On Monday, fundraising technology provider Convio released its 2011 Online Nonprofit Benchmark Study. FundRaising Success spoke with Dennis McCarthy, vice president of strategy and business practice at Convio, and consultant Andy Prince about the key findings from the study and what they mean for fundraisers.
Key findings
• Online is the fastest-growing fundraising channel for nonprofits. In 2010, Convio’s clients raised more than $1.3 billion online, up 40 percent from 2009.
• The median growth rate in online giving was 20 percent. The median growth rate was 14 percent in 2009. Overall, 79 percent of organizations raised more in 2010 than 2009, while 21 percent saw a decline in online fundraising. All but three verticals (association and membership, public broadcasting stations, and team events) had a growth rate greater than 10 percent.
• Online giving is growing fastest for small organizations. Organizations with fewer than 10,000 e-mail addresses saw a 26 percent increase in online giving.
“We look at Gen X, Gen Y, even to an extent boomer — they want to make sure their money has an impact. They want to make sure they can see where it’s going and what’s going on,” McCarthy says. "If I give to a large NGO, where does my money really go? That money gets spent well — those are good organizations. But one of the biggest verticals that took off online is food banks … because a food bank is in my own town so I can see where that money is having an impact.”
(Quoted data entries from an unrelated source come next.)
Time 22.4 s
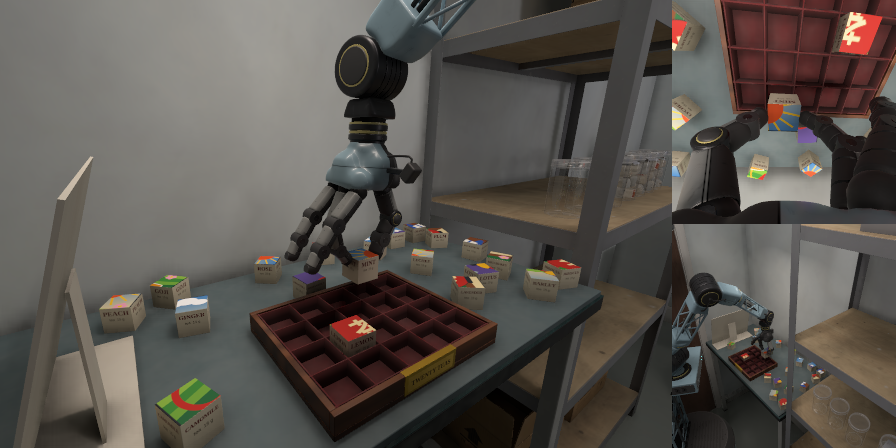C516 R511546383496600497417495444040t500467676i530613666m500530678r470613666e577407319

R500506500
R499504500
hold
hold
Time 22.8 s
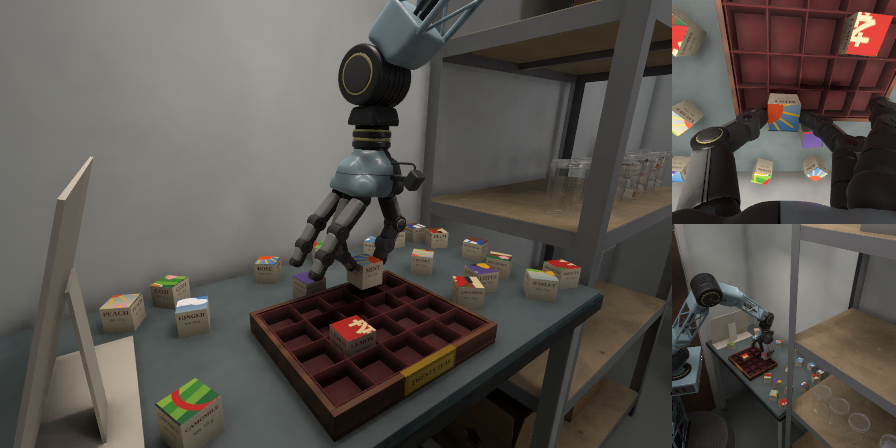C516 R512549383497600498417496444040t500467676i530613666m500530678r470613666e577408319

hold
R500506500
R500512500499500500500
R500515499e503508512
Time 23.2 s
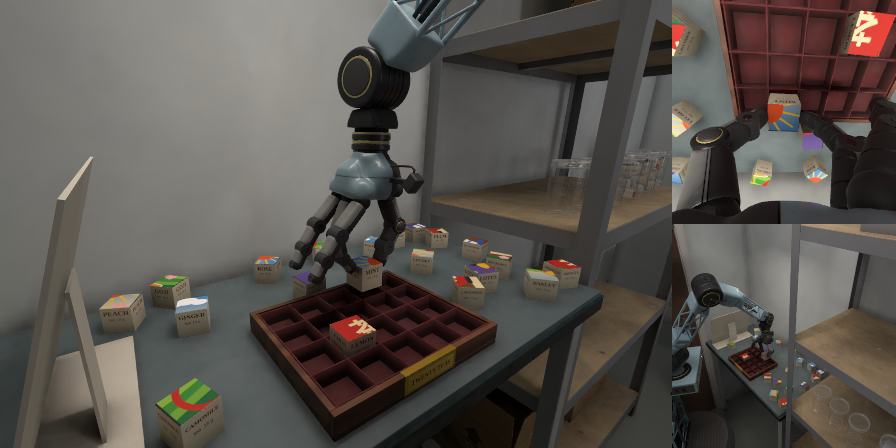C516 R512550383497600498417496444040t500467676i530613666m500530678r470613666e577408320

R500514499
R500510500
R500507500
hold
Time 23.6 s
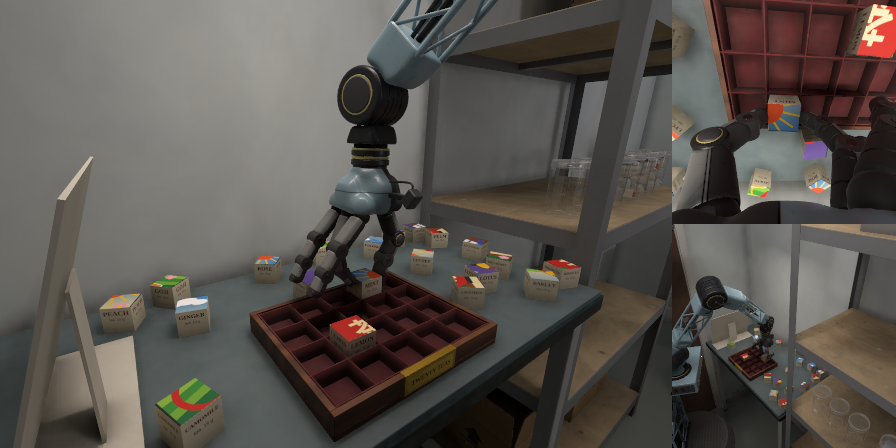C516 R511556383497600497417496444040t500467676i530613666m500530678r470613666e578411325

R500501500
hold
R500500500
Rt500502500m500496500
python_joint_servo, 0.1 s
Further, it’s easier for small organizations to market online.
“If you’re a very small nonprofit with maybe only a couple thousand supporters, it’s a whole lot easier to send out an e-mail campaign than it is to push out 2,000 letters,” McCarthy says. “So the scale really works in favor of a small organization for online media than it [does] for a large organization that can just as easily push out 200,000 pieces of mail.”